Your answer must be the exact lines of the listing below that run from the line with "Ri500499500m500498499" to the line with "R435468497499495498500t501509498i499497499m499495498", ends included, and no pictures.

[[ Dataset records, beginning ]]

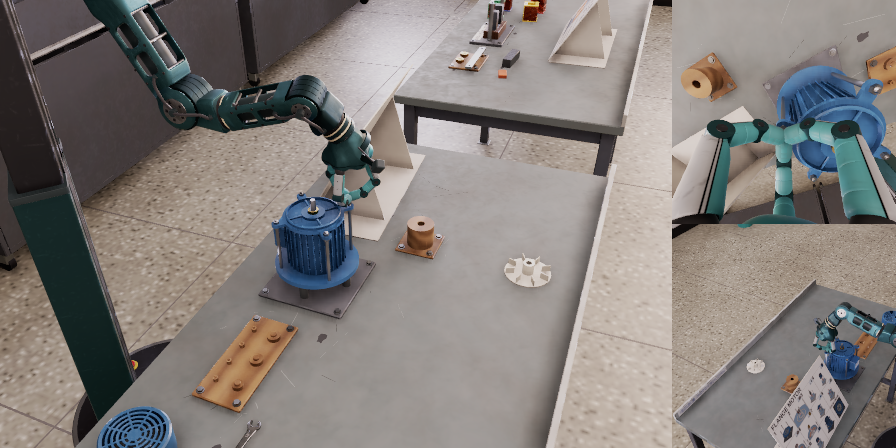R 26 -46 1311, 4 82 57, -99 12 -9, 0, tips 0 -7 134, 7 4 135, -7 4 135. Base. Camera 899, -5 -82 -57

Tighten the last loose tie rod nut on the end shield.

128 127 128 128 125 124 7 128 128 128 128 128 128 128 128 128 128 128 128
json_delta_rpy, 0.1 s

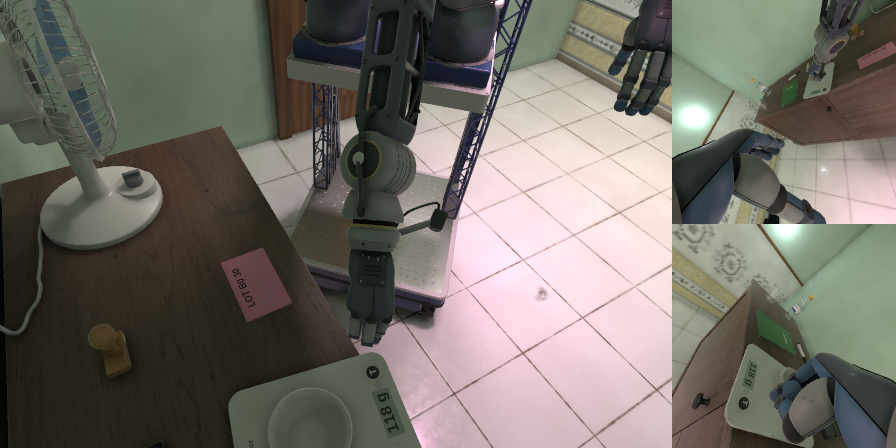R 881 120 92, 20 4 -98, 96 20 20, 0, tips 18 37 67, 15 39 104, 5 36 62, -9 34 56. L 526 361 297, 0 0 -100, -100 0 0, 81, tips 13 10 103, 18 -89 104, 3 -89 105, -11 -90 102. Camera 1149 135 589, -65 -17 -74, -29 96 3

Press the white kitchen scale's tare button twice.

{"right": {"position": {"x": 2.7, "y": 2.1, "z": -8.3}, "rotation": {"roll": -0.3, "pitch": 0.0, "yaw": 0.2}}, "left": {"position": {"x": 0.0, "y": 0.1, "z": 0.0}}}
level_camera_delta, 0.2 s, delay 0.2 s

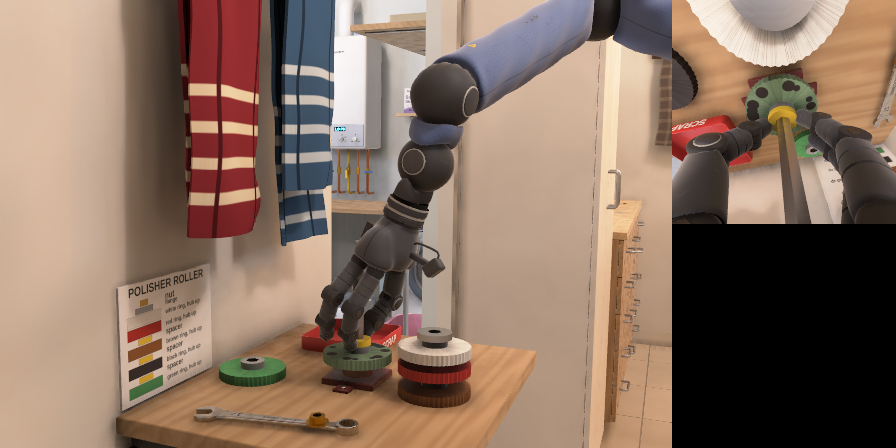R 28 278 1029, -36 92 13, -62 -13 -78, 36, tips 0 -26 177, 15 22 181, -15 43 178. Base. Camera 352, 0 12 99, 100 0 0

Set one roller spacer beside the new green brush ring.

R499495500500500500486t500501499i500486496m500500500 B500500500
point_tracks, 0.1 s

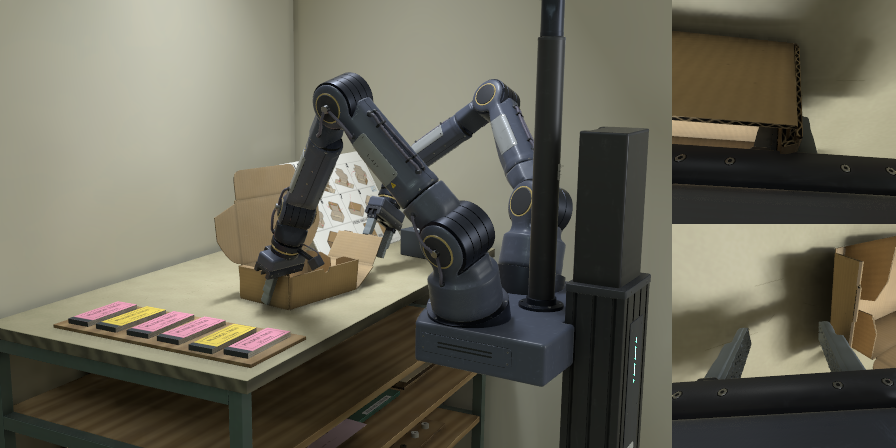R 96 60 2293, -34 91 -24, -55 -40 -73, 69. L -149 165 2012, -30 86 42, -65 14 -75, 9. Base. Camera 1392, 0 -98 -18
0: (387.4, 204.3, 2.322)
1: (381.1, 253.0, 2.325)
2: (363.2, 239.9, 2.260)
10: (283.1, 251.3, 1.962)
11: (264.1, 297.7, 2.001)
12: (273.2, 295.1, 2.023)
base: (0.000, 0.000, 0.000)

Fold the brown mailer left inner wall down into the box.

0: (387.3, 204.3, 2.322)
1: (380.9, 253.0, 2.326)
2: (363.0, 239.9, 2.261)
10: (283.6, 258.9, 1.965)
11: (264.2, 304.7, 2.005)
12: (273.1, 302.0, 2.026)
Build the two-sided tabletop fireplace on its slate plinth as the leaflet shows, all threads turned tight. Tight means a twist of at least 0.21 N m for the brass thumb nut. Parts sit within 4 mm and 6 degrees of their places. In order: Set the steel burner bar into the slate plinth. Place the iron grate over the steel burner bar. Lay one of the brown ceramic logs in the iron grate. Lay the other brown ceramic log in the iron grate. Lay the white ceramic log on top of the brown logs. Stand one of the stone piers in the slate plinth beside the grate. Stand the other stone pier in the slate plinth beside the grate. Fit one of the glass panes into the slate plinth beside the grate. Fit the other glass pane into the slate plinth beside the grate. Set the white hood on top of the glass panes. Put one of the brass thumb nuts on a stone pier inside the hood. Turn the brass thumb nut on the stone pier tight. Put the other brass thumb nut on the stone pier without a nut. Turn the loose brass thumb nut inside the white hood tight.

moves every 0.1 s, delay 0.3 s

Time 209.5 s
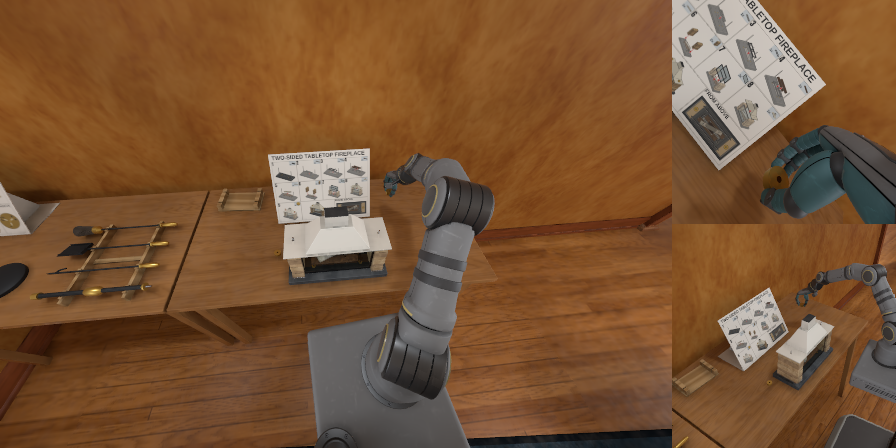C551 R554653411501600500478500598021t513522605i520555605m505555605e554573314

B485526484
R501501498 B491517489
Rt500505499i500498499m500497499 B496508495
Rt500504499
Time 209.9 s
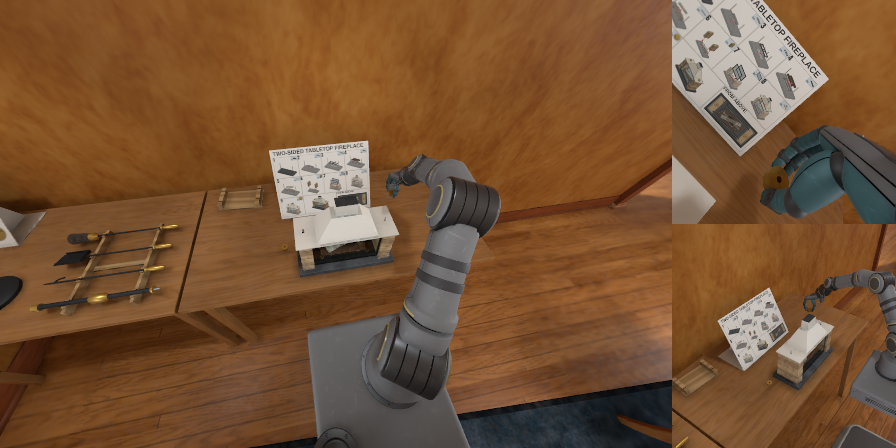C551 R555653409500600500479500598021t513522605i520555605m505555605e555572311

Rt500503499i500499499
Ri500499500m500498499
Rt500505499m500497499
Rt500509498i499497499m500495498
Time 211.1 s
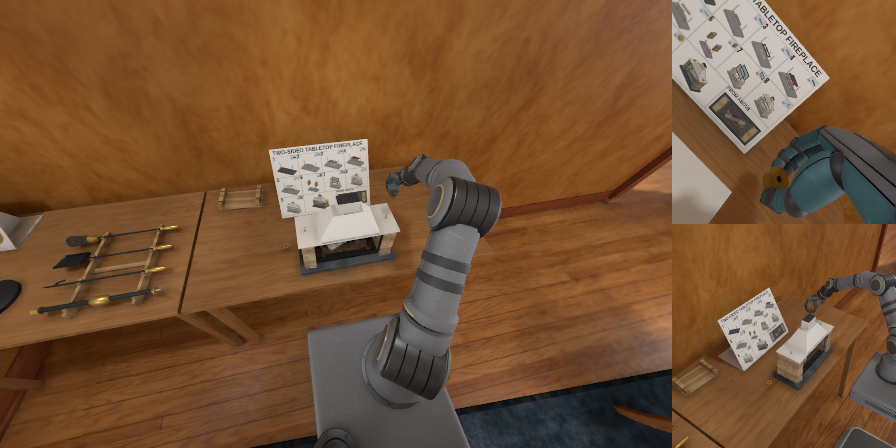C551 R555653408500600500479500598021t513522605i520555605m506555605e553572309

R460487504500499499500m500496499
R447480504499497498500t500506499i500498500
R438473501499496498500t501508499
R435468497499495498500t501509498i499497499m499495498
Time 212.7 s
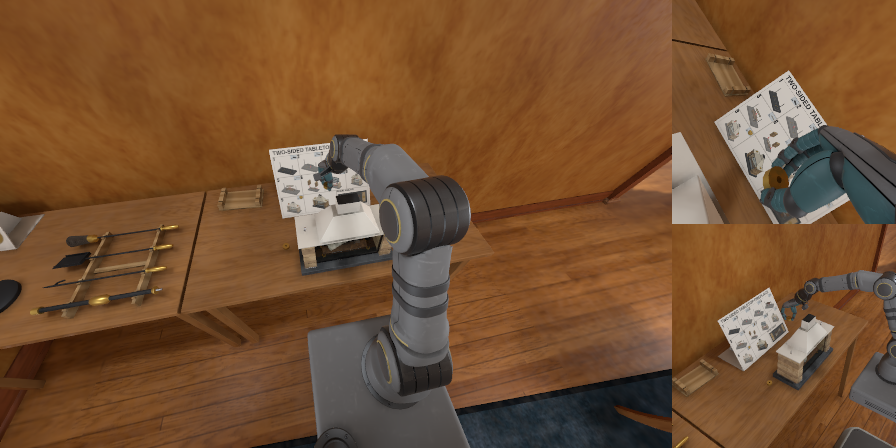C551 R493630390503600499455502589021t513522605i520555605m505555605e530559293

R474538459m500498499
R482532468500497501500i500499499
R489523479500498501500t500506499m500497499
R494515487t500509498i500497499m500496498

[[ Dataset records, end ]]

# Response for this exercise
Ri500499500m500498499
Rt500505499m500497499
Rt500509498i499497499m500495498
Time 211.1 s
C551 R555653408500600500479500598021t513522605i520555605m506555605e553572309

R460487504500499499500m500496499
R447480504499497498500t500506499i500498500
R438473501499496498500t501508499
R435468497499495498500t501509498i499497499m499495498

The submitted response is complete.